You have been provided with a csv file called rgb_train.csv. This data contains the following columns:

  • red

  • green

  • blue

  • hue

  • saturation

Use this data to build a neural network to predict the hue and saturation from the given red, green and blue values.

Instructions

  1. Using pandas, read the file rgb_train.csv into a DataFrame

  2. Extract the 'red', 'green' and 'blue' columns into the variable x

  3. Extract the 'hue' and 'saturation' columns into the variable y

  4. Convert both x and y to numpy arrays

  5. Using sklearn.neural_network, create a MLPRegressor

    • The neural network should have 3 hidden layers with 2, 3 and 2 neurons in these layers

    • Set the maximum number of iterations to 2000

    • Set the learning rate to 0.0002

    • Set random_state to 0

  6. Fit the data neural network to the training data

  7. Use the model to make a prediction for the following test samples and print the results.

Sample

Actual

(150, 25, 150)

(300, 71)

(50, 60, 180)

(235, 57)

(250, 200, 170)

(23, 89)

Your output should look like this:

[[XXX.XXXXXXX   XX.XXXXXXXX]
[XXX.XXXXXXXX  XX.XXXXXXXX]
[ XX.XXXXXXXX  XX.XXXXXXXX]]
Solution

Solution is locked

Extension More Training

We have provided a larger training set for you to work with locally. Use this to try to build a better neural network. Things to consider:

  • The size of the network

  • The number of iterations

  • The learning rate

rgb_train_large.csv

TIPS:

  • Start small and build up! If you start with a huge neural network it will take a long time to train so you will be slow to make improvements. We recommend starting with something small and continuously tweaking it to improve performance.

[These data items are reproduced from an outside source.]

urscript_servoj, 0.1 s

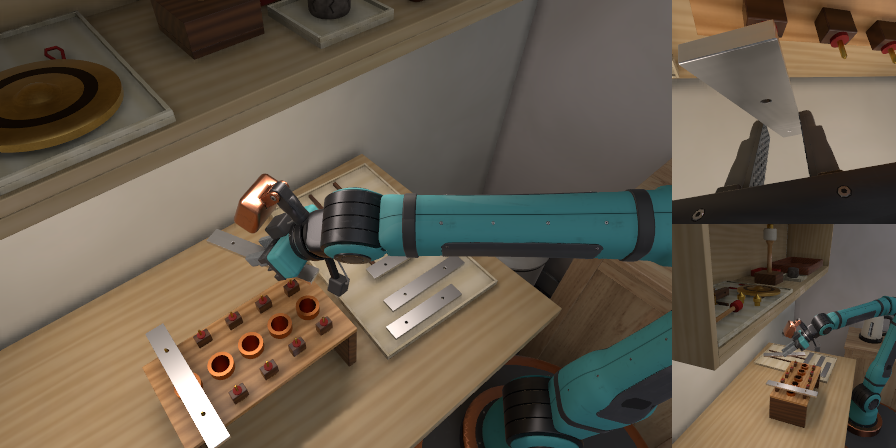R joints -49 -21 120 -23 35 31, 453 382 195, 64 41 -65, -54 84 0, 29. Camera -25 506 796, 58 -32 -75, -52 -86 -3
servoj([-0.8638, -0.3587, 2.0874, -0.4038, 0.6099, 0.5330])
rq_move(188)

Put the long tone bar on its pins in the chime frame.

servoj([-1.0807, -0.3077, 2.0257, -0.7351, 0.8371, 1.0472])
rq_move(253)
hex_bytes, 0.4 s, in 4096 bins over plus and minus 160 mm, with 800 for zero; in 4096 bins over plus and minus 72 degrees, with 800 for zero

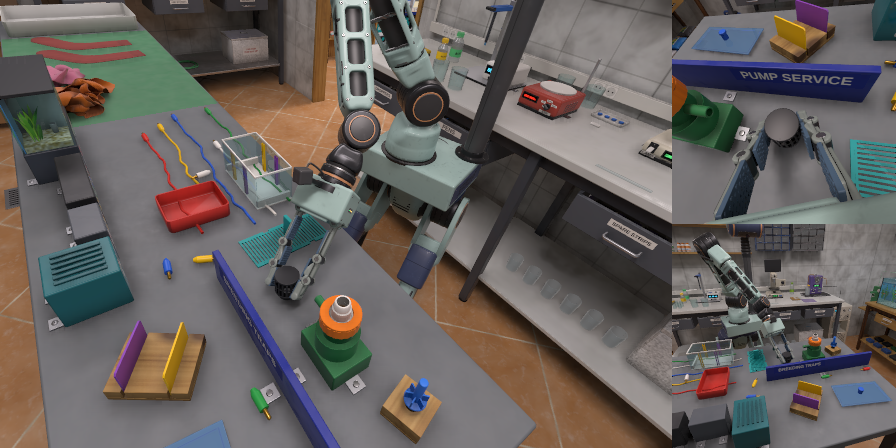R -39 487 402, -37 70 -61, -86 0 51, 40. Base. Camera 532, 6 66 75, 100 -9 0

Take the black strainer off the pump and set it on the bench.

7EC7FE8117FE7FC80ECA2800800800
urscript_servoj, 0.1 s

  • You may also want to consider writing a script to test a whole range of different hyperparameters (e.g different network sizes) and storing the results. That way you can leave experiments running over night and check the results in the morning.

  • Don’t forget that what we care about is how well the neural network does on unseen data. You might want to withhold some of the training data as validation data so you can see how well the model does on new data.